Kedua hal di atas adalah jiwa berita Paskah. Paskah adalah
kemenangan untuk kehidupan! Saat kita meyakini bahwa Paskah adalah permulaan
hidup penuh damai sejahtera / syalom. Maka sesungguhnyalah damai
sejahtera itu juga berupa semangat hidup memanusiakan sesama manusia sesuai dengan
harkat-martabat yang telah ditentukan Allah. Bahkan damai sejahtera itu juga menyapa
seluruh ciptaan. Kemenangan Paskah memberi semangat agar manusia menghargai
martabat seluruh ciptaan sebagaimana Allah mencipta semesta ini.
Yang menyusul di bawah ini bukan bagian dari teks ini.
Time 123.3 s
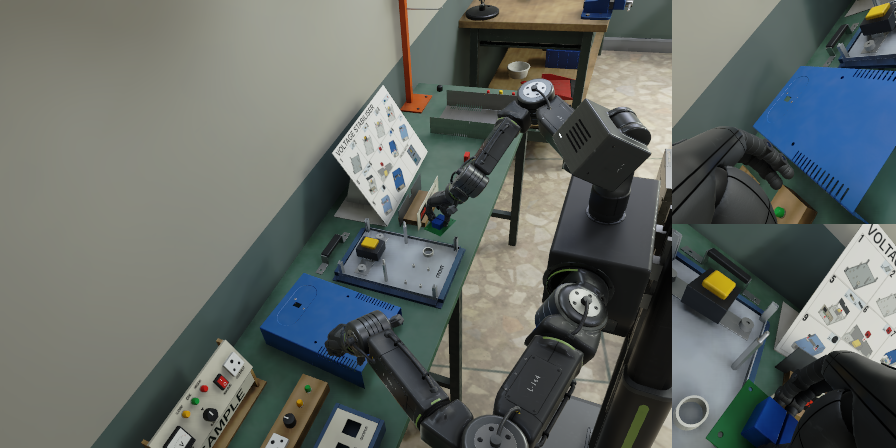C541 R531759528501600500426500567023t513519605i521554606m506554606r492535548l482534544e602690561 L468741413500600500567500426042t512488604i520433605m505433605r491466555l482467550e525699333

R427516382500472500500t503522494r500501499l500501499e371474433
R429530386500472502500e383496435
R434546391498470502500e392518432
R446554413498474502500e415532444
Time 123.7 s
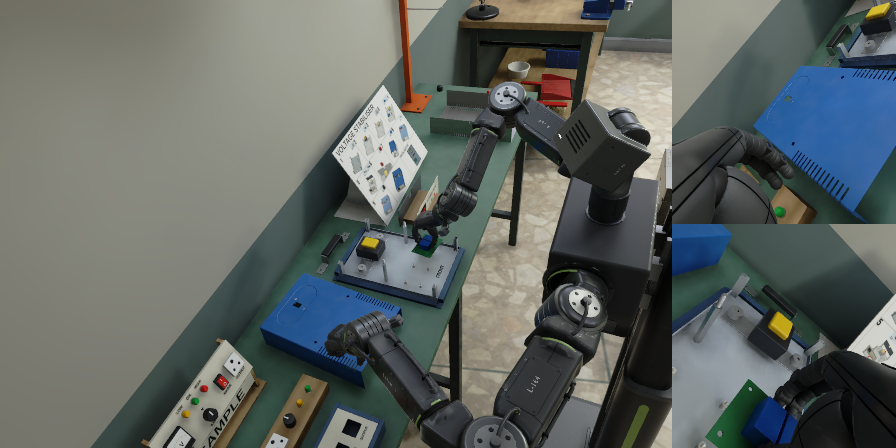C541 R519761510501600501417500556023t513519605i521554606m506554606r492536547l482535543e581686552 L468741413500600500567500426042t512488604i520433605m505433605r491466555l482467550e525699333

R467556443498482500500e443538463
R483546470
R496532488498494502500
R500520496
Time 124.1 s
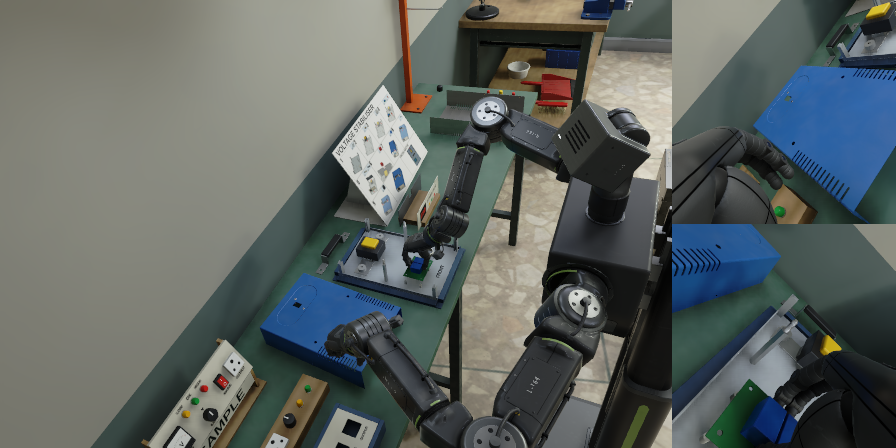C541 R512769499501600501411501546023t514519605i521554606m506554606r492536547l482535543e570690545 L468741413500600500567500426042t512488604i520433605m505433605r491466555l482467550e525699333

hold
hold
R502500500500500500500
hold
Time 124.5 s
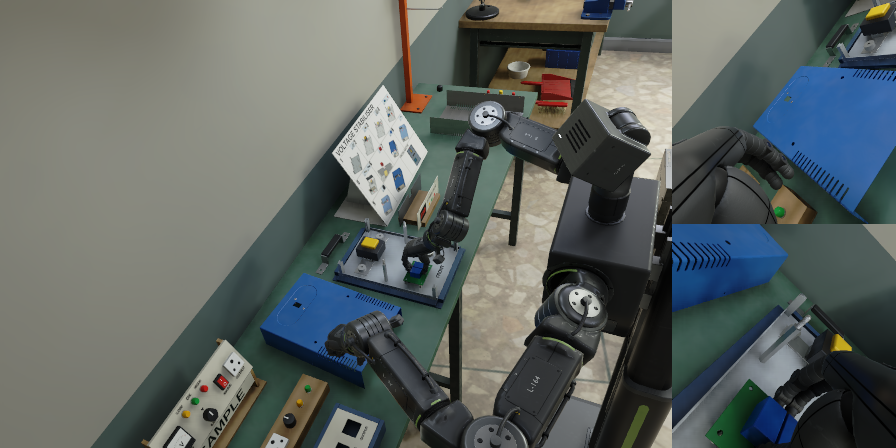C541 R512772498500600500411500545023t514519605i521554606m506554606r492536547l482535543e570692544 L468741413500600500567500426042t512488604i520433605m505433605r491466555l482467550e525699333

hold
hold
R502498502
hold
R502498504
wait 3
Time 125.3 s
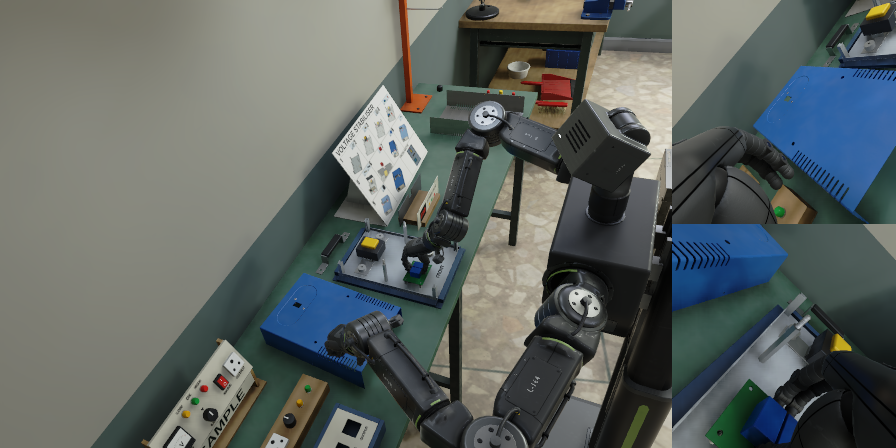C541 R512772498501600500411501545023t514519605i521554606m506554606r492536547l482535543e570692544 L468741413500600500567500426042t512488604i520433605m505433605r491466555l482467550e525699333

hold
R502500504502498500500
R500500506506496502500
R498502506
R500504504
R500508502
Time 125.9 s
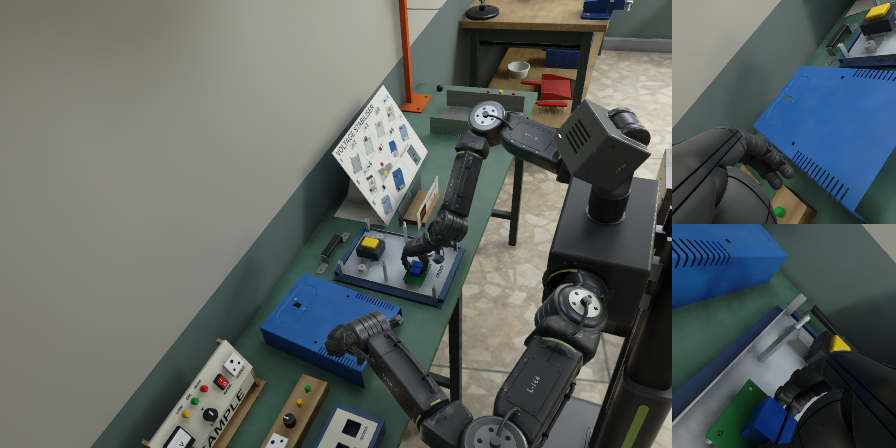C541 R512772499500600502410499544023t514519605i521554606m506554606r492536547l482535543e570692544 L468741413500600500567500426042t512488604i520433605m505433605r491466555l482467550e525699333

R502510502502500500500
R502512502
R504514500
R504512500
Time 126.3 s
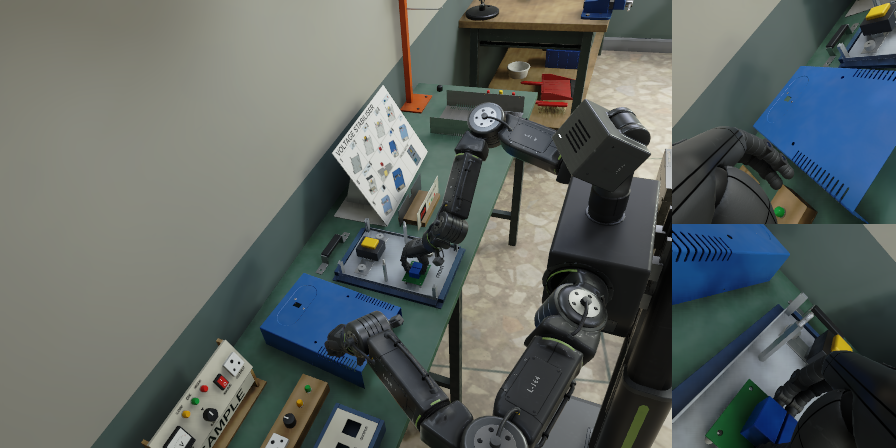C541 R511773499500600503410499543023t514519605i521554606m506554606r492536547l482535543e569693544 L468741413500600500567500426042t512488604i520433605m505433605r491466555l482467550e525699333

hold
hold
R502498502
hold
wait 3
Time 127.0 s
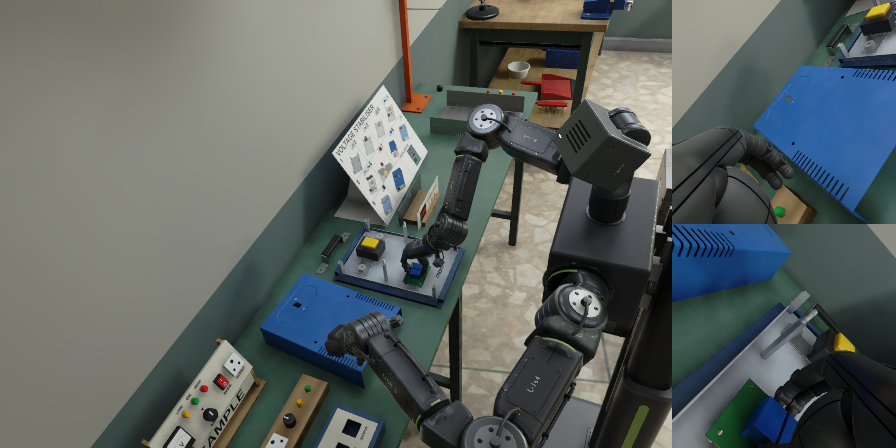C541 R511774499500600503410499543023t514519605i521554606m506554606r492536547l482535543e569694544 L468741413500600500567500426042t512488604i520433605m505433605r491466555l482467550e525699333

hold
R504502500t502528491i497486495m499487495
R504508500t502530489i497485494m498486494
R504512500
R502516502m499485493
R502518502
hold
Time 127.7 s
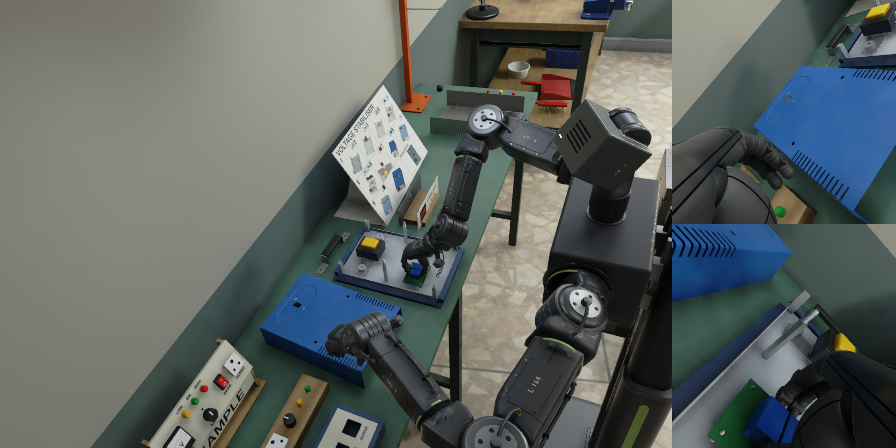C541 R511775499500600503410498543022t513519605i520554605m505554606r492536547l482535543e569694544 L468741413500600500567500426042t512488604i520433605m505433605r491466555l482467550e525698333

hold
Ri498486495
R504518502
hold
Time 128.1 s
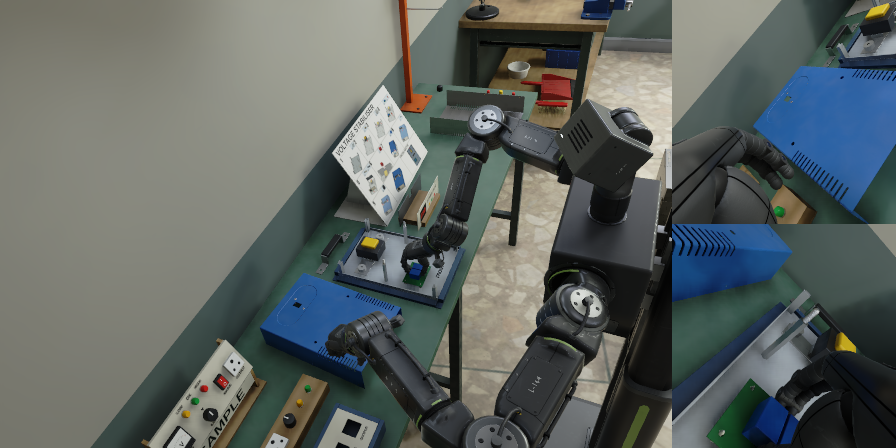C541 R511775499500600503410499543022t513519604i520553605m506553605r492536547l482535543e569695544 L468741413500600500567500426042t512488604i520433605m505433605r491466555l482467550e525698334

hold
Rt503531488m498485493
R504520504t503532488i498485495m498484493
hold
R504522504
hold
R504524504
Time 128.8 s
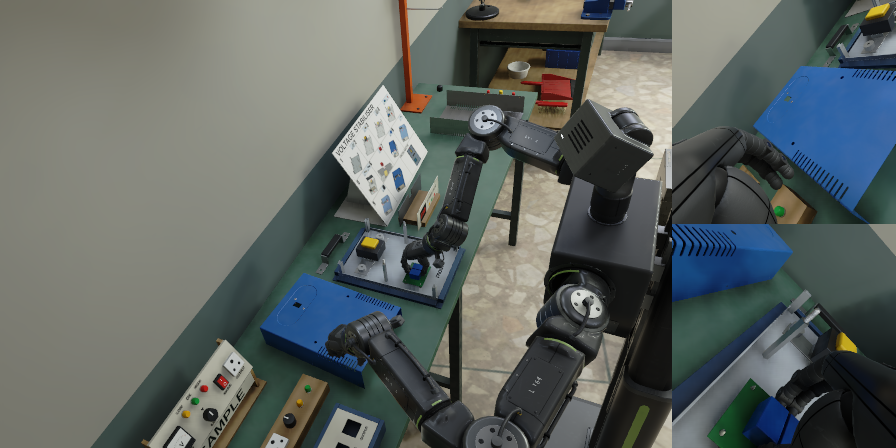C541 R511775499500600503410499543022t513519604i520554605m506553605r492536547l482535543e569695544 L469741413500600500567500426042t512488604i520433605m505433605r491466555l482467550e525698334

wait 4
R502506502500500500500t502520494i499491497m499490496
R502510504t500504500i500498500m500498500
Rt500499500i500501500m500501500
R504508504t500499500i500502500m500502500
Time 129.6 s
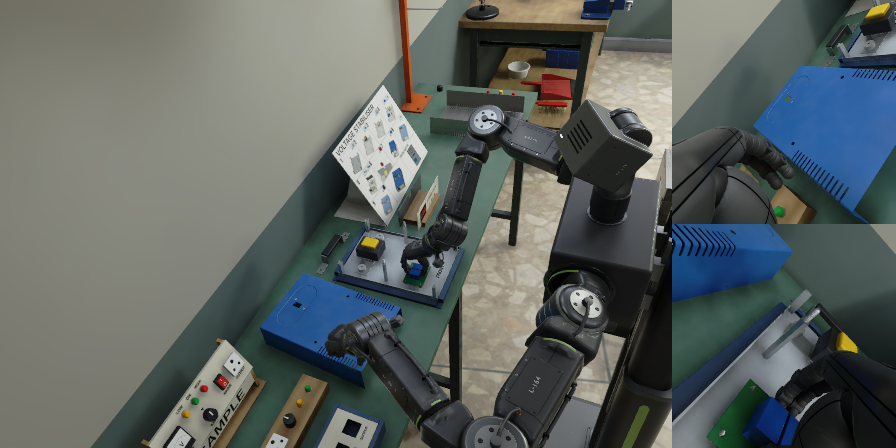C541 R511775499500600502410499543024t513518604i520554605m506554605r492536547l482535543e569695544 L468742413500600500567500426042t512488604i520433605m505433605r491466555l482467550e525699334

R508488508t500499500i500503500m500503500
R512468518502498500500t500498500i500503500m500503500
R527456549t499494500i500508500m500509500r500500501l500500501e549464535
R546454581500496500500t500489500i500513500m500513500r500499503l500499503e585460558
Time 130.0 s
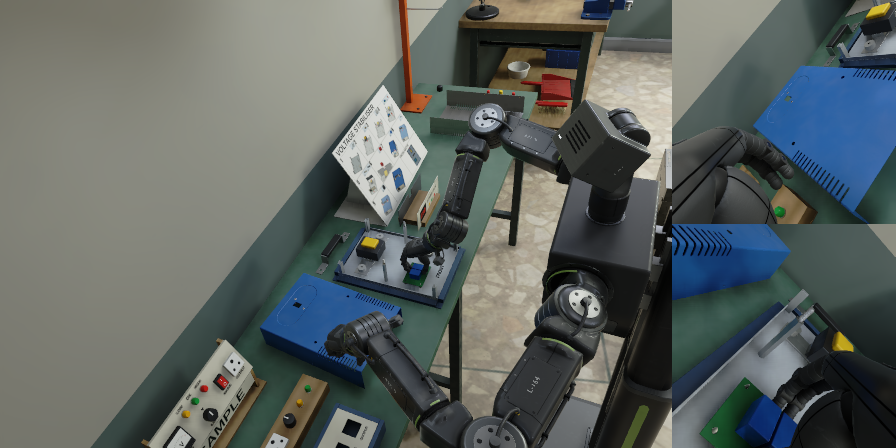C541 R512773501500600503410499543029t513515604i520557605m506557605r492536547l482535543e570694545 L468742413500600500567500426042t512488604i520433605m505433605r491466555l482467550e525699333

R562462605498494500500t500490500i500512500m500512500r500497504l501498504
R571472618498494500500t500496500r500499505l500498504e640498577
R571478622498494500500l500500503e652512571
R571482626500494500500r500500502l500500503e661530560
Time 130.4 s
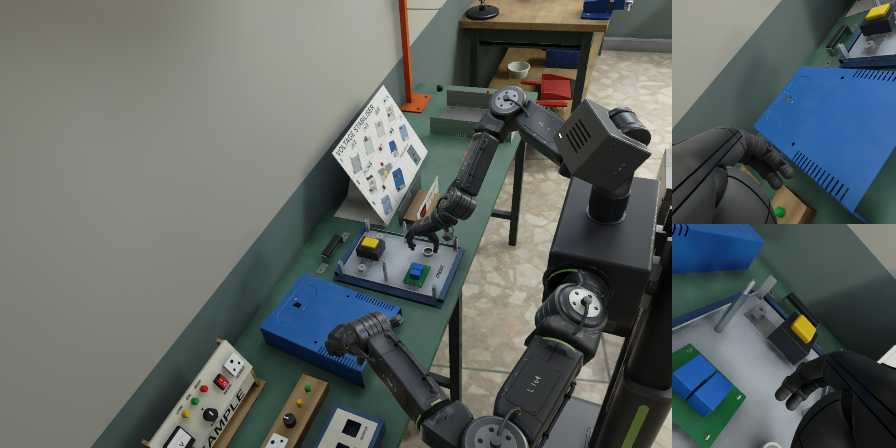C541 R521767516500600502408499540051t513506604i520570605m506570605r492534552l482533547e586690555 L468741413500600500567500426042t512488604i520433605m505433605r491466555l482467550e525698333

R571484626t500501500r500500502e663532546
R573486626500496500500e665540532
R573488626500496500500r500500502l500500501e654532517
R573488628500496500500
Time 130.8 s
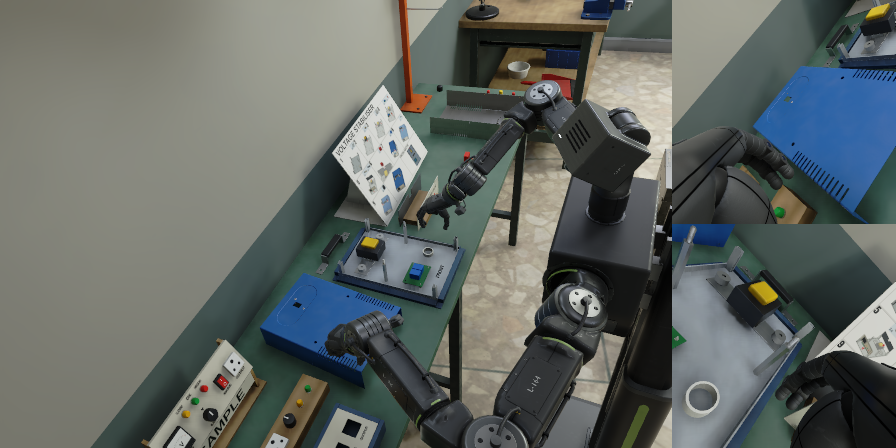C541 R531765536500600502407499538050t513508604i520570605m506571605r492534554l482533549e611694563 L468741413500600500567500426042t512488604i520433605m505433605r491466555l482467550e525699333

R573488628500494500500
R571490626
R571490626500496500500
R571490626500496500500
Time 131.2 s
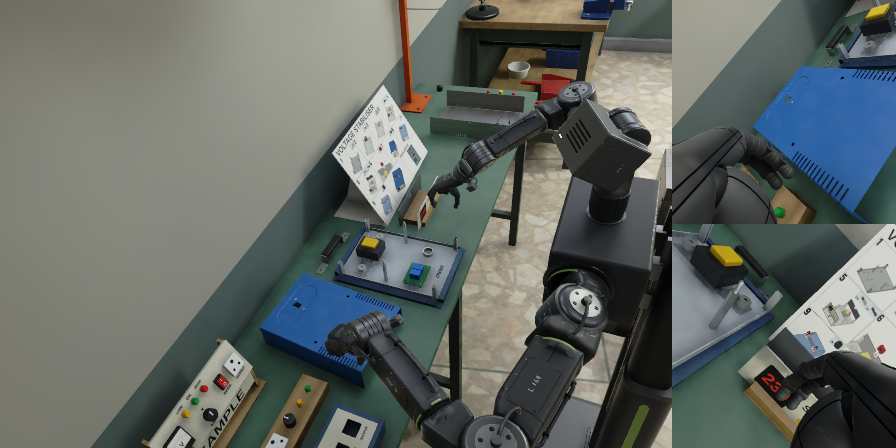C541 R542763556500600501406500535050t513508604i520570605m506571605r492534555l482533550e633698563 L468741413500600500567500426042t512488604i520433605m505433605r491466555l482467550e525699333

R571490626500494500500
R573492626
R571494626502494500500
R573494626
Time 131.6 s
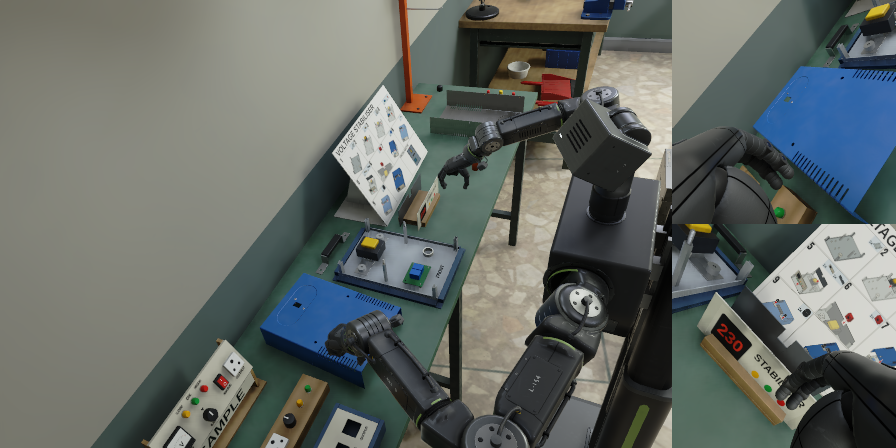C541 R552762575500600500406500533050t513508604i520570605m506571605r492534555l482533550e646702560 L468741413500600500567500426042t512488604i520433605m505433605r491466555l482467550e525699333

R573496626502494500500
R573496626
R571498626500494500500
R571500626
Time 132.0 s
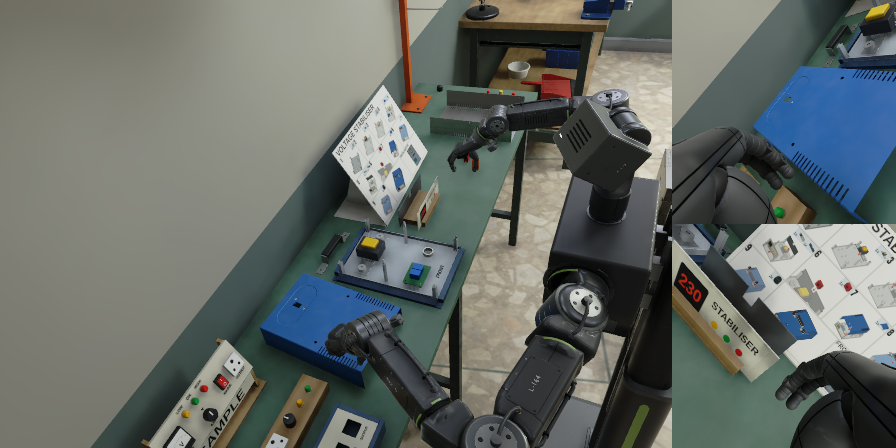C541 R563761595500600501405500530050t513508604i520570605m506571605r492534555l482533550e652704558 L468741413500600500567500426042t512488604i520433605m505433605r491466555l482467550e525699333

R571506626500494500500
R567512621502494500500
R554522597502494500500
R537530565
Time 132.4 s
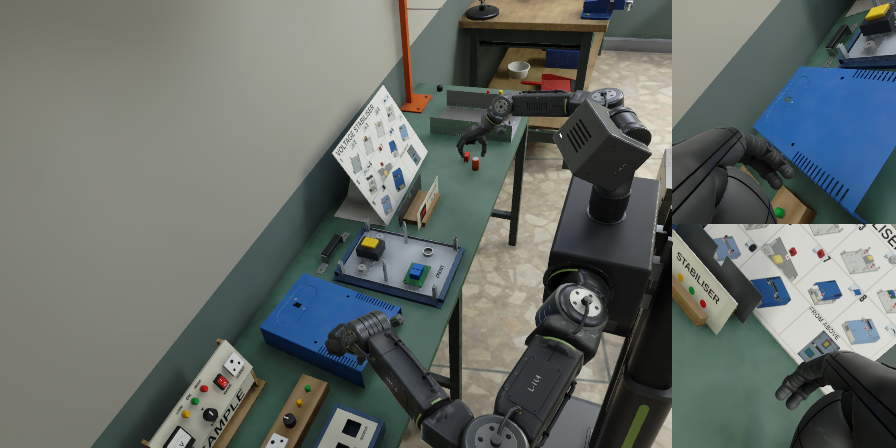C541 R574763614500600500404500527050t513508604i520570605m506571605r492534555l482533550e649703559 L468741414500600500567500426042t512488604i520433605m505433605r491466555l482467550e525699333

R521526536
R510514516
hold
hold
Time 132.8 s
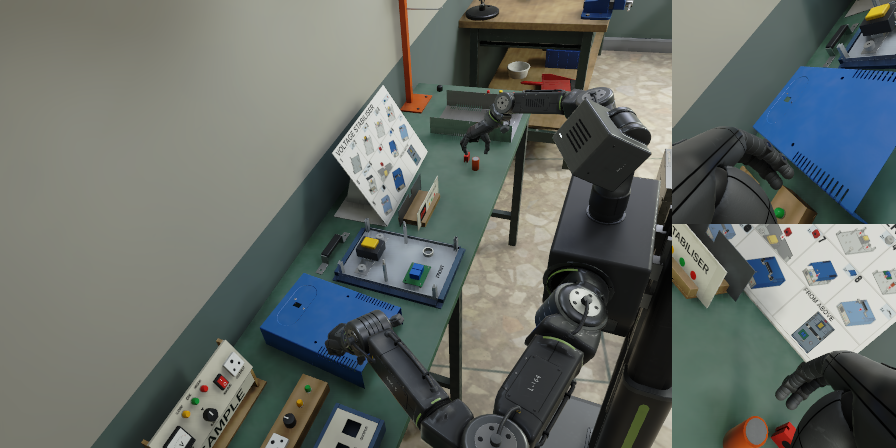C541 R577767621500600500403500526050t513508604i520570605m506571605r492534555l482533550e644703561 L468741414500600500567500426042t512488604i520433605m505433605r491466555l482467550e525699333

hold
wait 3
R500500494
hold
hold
Bila saat ini kita merayakan Paskah dengan penuh kegembiraan atas
anugerah kemenangan untuk kehidupan. Mari kita juga melihat kehidupan kita
kembali. Seberapa jauh kita yang sudah diberi kemenangan dalam hidup ini
memperjuangkan kemenangan untuk kehidupan sesama? Seberapa sering kita
membebaskan diri dan sesama dari perilaku yang menindas? Seberapa sering kita
membuat orang yang mengalami penindasan (emosional, spiritual, finansial, dan
seksual) terbebaskan oleh sikap hidup kita? Apakah ketika pasangan, orang tua, keluarga
dan sahabat sedang bersama-sama dengan kita merasa damai atau justru merasa ingin
melarikan diri?
Allah di dalam Yesus Kristus sudah membebaskan kita dari kuasa
maut. Allah memenangkan kita karena Ia mau kita menjadi bagian dari kemenangan
bukan bagian dari permasalahan dan penindasan. Dengan begitu Allah menunjukkan
bahwa hidup ini bukan hanya milik kita. Hidup ini adalah untuk dijalani dan
dimenangkan bersama. Allah ingin kita saling bergandengan tangan menanggung
beban.
Saat pandemi ini berjalan menuju endemi, marilah kita ambil
kesempatan ini untuk pulih bersama, bangkit bersama dan menang bersama. Amin.